Pembubaran Parlemen ini didasari oleh permintaan dari Perdana Menteri Anutin Charnvirakul, menyusul ketidakstabilan politik akut dan kegagalan membentuk koalisi Pemerintahan yang stabil. Ketegangan politik Partai memuncak setelah Partai pendukung Pemerintah mengancam akan menarik dukungan, membuat Pemerintahan PM Anutin menjadi Pemerintahan minoritas yang tidak efektif.
Perdana Menteri Thailand Anutin Charnvirakul mengonfirmasi langkah ini diambil untuk mengembalikan kekuasaan di tangan rakyat dan menyelesaikan kebuntuan politik yang terjadi. “Langkah ini penting untuk menyelesaikan kebuntuan politik saat ini dan mengembalikan mandat kepada rakyat melalui Pemilihan Umum yang baru,” kata PM Anutin dalam pernyataan resminya.
“Pemerintahan minoritas yang saya pimpin belum dapat mencapai stabilitas yang dibutuhkan untuk menjalankan roda pemerintahan secara efektif,” ungkap PM Anutin. Selain faktor krisis koalisi, perbedaan pandangan antara Partai Bhumjaithai yang dipimpin PM Anutin dengan Partai Rakyat mengenai rancangan amandemen konstitusi juga menjadi salah satu alasan utama di balik pembubaran DPR.

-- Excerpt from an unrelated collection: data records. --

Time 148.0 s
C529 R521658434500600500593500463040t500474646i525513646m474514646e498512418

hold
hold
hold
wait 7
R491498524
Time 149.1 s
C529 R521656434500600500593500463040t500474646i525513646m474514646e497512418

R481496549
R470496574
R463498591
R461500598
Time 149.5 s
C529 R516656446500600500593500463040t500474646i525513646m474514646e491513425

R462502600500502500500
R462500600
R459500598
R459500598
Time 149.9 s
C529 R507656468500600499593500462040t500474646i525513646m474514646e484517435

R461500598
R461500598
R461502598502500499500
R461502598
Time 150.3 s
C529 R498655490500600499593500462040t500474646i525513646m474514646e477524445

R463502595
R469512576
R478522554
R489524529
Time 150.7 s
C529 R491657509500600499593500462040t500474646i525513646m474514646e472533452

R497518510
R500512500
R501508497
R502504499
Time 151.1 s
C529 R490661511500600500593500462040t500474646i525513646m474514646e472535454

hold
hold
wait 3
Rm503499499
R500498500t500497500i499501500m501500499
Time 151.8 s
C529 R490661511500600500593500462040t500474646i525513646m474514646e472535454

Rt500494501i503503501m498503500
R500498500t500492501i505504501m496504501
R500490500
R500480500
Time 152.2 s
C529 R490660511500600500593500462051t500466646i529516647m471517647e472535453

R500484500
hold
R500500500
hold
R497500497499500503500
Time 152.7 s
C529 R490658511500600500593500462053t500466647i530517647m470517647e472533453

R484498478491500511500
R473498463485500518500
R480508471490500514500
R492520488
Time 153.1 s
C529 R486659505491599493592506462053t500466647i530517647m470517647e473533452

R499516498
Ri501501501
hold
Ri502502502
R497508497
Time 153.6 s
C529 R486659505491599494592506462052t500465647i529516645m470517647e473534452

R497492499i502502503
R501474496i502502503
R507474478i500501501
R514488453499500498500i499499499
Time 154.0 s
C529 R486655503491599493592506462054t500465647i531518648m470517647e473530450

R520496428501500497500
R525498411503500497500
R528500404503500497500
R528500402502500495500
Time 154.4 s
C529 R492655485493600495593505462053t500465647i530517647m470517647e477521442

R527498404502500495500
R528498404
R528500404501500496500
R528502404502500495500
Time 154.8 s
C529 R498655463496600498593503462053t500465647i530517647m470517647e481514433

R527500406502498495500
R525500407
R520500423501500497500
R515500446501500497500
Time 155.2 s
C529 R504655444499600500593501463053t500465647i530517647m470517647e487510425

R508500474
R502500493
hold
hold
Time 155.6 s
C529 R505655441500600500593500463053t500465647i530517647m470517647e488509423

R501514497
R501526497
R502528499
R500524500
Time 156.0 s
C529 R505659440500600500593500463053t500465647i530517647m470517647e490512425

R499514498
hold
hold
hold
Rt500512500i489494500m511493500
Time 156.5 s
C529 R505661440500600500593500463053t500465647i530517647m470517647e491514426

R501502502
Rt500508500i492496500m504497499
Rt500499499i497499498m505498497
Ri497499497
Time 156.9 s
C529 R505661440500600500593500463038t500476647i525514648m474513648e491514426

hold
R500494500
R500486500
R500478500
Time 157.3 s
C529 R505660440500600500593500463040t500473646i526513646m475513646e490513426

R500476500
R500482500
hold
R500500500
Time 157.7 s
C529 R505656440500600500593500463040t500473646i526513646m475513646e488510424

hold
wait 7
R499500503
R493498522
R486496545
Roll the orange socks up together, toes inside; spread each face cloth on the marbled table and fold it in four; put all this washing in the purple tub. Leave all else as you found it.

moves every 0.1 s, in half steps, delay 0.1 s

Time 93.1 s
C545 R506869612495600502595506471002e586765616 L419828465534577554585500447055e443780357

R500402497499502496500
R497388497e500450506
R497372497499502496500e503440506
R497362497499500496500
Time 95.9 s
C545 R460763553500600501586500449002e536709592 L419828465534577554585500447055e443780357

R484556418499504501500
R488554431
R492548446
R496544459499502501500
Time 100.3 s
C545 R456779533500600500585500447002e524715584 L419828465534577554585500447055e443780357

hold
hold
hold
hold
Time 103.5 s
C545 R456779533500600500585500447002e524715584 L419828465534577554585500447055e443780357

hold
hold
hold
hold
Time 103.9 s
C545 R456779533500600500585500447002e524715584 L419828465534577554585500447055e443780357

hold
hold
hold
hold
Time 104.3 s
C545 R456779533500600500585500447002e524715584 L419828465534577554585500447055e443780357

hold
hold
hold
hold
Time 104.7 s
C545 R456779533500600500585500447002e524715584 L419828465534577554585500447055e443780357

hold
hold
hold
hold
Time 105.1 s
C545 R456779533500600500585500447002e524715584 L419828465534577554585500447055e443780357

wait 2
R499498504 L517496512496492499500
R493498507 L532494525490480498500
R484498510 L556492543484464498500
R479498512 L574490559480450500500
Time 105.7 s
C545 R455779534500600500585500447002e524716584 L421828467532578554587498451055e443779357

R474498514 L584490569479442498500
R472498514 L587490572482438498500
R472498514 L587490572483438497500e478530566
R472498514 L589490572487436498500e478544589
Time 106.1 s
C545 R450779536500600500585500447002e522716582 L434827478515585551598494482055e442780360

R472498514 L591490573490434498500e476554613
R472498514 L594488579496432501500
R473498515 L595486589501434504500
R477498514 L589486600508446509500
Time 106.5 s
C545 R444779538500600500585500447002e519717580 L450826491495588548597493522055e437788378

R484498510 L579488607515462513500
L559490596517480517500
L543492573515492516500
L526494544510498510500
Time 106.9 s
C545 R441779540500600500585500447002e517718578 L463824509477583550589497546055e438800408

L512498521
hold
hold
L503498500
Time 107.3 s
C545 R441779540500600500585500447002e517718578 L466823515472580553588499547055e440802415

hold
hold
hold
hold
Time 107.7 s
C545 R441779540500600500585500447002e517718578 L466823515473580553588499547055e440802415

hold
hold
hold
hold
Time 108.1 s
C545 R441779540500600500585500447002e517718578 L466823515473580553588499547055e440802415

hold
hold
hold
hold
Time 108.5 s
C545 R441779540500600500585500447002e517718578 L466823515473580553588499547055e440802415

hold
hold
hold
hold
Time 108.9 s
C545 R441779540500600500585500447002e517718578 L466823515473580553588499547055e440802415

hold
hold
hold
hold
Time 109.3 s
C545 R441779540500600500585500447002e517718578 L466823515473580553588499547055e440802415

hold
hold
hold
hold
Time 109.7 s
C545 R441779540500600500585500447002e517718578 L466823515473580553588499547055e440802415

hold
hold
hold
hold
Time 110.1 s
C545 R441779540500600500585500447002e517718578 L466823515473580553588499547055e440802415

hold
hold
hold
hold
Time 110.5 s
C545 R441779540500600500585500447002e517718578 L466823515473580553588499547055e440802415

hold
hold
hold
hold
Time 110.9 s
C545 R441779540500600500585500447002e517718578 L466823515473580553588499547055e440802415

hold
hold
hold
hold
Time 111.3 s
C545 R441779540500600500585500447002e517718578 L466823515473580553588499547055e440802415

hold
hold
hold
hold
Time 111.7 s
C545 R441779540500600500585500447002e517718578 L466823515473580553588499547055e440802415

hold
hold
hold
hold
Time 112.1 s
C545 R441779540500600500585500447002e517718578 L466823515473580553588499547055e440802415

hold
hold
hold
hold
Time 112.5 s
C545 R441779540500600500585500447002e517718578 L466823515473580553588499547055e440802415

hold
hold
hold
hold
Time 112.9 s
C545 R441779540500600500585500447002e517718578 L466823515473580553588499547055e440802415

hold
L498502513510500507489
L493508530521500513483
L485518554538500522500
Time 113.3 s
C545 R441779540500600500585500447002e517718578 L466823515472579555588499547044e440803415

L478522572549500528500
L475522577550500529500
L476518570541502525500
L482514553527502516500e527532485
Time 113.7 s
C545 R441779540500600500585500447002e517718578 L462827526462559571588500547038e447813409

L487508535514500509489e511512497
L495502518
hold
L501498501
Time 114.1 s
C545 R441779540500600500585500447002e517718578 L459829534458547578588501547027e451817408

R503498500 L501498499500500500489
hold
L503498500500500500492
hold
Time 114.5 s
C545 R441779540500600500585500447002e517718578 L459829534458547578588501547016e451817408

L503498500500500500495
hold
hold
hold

Juru bicara Pemerintah, Siripong Angkasakulkiat, mengatakan kepada media bahwa Dekret pembubaran Parlemen telah dirilis dalam Lembaran Kerajaan, pada Jum’at (12/12/2025). “Sesuai konstitusi, Pemilu dini harus diselenggarakan dalam jangka waktu 45 hingga 60 hari ke depan,” jelas Siripong.
Ini menandai ke-15 kalinya Parlemen Thailand dibubarkan dalam sejarah politik negara tersebut, sebuah langkah berulang yang sering digunakan untuk meredakan krisis politik. (*)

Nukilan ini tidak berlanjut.